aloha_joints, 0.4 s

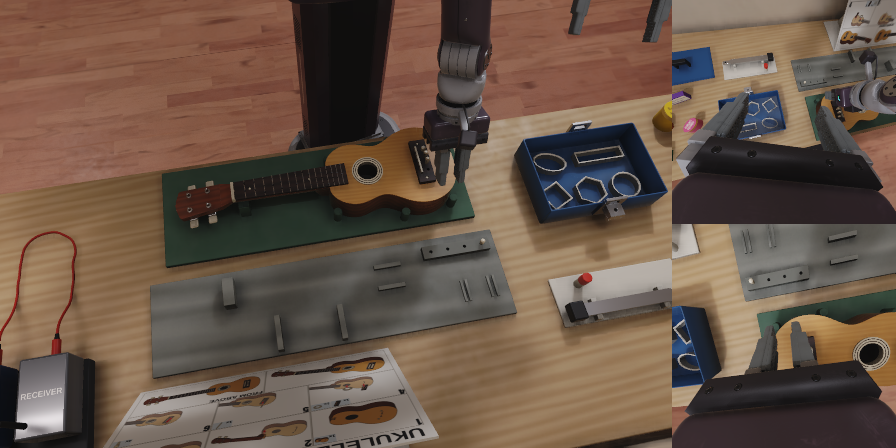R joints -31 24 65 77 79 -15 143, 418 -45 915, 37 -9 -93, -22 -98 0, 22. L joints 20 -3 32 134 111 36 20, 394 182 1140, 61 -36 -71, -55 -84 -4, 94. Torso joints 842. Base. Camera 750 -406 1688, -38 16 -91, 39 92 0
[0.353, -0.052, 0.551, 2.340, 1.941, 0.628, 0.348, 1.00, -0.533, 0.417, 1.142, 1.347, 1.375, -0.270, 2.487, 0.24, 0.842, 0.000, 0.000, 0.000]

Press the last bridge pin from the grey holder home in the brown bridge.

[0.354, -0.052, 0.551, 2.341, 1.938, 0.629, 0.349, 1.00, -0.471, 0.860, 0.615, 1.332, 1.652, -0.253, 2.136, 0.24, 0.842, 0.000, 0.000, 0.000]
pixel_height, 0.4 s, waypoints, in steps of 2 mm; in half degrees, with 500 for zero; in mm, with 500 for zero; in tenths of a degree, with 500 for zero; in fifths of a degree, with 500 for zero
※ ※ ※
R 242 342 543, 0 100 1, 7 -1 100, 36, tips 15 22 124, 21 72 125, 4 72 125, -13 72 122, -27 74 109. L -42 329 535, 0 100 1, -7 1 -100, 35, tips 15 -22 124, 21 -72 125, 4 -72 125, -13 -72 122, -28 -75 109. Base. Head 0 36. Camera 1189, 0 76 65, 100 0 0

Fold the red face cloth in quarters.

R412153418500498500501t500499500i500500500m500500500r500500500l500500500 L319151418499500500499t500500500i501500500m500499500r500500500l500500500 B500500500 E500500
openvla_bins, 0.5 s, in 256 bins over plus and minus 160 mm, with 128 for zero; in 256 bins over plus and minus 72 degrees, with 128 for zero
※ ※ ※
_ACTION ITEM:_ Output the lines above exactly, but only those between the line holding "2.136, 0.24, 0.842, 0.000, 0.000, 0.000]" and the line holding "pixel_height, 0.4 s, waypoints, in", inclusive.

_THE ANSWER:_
[0.354, -0.052, 0.551, 2.341, 1.938, 0.629, 0.349, 1.00, -0.471, 0.860, 0.615, 1.332, 1.652, -0.253, 2.136, 0.24, 0.842, 0.000, 0.000, 0.000]
pixel_height, 0.4 s, waypoints, in steps of 2 mm; in half degrees, with 500 for zero; in mm, with 500 for zero; in tenths of a degree, with 500 for zero; in fifths of a degree, with 500 for zero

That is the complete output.